Seguindo o costume, Pedro recompensou a jovem com terras e deu títulos a seu pai e irmãos. Depois, sem mais nem menos, desistiu dela e foi dormir com Margarida, uma tecelã em Coimbra. A mulher era viúva, estéril, mais velha do que ele e adorava preparar seus pratos favoritos. Seria sua companhia eventual durante anos e somente isso, uma simples companhia. Pedro jamais voltaria a amar de verdade.

Em maio, Beatriz mandou avisá-lo de que Afonso estava muito doente e pedia sua presença. Não viveria muito mais. O filho, que caçava ao norte do reino, não mudou seus planos. Apareceu em

Lisboa apenas quando a morte do pai foi confirmada, pronto para assumir o trono.

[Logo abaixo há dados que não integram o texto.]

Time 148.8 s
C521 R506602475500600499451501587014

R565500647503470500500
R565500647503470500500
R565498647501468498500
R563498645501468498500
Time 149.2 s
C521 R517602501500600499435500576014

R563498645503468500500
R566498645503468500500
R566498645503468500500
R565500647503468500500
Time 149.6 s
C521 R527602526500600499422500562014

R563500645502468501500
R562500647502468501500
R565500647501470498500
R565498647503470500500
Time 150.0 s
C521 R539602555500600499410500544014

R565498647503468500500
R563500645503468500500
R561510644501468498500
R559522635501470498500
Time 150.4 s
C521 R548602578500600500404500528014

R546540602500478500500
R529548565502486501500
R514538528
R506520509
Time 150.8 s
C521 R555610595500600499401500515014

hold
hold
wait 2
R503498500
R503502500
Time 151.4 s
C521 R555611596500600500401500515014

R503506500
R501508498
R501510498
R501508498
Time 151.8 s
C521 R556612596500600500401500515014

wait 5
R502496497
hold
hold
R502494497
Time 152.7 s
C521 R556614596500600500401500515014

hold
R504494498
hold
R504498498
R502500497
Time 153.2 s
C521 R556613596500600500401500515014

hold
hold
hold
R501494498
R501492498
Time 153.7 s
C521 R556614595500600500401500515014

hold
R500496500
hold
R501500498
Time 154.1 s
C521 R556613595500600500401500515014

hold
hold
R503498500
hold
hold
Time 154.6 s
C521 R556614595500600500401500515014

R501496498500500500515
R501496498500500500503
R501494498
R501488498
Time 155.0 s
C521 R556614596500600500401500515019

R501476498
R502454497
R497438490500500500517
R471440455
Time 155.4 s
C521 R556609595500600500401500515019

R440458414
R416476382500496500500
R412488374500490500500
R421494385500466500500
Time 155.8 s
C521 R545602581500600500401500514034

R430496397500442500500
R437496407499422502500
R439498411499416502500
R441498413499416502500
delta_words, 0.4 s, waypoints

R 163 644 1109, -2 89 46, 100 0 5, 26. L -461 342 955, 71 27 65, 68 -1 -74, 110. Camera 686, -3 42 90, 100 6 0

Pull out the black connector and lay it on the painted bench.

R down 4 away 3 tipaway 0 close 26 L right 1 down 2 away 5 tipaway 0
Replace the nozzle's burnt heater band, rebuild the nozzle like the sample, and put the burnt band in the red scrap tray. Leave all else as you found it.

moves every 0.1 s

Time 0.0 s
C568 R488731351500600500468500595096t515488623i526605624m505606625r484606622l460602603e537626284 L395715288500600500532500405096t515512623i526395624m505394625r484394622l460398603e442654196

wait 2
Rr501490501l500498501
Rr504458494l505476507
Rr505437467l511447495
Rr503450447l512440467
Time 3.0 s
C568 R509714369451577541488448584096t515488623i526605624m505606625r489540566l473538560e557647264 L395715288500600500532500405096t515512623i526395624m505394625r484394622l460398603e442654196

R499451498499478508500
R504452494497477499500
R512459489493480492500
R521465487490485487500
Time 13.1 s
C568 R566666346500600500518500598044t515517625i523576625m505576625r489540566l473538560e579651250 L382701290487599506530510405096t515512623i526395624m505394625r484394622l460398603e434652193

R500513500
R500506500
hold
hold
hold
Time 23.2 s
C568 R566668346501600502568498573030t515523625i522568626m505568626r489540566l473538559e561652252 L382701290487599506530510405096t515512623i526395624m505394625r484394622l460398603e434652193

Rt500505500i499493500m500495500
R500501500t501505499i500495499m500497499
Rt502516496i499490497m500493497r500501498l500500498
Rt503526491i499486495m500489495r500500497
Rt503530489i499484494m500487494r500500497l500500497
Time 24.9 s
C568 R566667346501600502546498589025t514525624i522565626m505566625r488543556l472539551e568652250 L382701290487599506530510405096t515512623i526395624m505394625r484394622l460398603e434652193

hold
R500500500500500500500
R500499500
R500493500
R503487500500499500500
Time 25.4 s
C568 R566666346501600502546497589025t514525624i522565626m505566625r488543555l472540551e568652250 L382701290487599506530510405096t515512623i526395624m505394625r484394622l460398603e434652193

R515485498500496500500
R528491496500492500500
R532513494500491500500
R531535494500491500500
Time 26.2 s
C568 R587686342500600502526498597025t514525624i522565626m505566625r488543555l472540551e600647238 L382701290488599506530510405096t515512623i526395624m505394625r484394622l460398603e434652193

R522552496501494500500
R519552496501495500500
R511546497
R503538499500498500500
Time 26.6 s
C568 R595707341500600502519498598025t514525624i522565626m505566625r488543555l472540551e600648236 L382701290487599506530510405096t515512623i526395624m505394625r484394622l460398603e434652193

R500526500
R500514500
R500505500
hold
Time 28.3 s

Preocupado com aquele excesso de indiferença, Lobato instigou Peres a retomar a pergunta sobre a pessoa que ocuparia o túmulo. – Força-o a falar sobre o assunto. – Mas não me disseste para ter paciência? – Ele não conseguirá carregar tudo sozinho. D. Branca está longe e ele tem vergonha de desabafar seus problemas comigo. – Podias tentar. – Na minha única tentativa, terminei com duas costelas quebradas. – E por que achas que ele confiará em mim? – Ele gosta de ti. – De mim? – ela duvidou. – Quase o matei duas vezes! E o que mais desejo é vê-lo morrer aos poucos, sufocado pela própria consciên… – Sei, sei. – É verdade! – Então esta será tua melhor oportunidade para assistir de perto a seu sofrimento. Agora vai!

O criado abriu a porta da antecâmara de Pedro e enxotou-a para dentro. No lado externo do paço, a noite encobria vagarosamente a cidade.

Era final de maio de 1357 e Portugal amanheceria com um novo rei, aquele que finalmente teria plenos poderes para concretizar sua aguardada vingança contra os outros três assassinos.

Ao pensar nisso, Lobato sentiu um calafrio. Perdera a noção do ponto a que o amigo seria capaz de chegar.

Escondido junto à porta, no corredor, cruzou os braços. Peres parara diante de Pedro que, em pé, contemplava a vista além de uma janela.

– Preciso que me fales sobre a pessoa que ocupará o túmulo – exigiu a garota. – Depois. – Não. Tem que ser agora.

Ele fixou nela olhos atormentados. – Ago-go-ra? – Agora.

Soava como uma cobrança impiedosa. Mesmo sabendo que aquilo era necessário, Lobato arrependeu-se de tê-la enviado.

Pedro foi se sentar na cama. Pareceu muito mais velho do que era aos 37 anos de idade.

Contaria tudo o que Peres desejasse saber.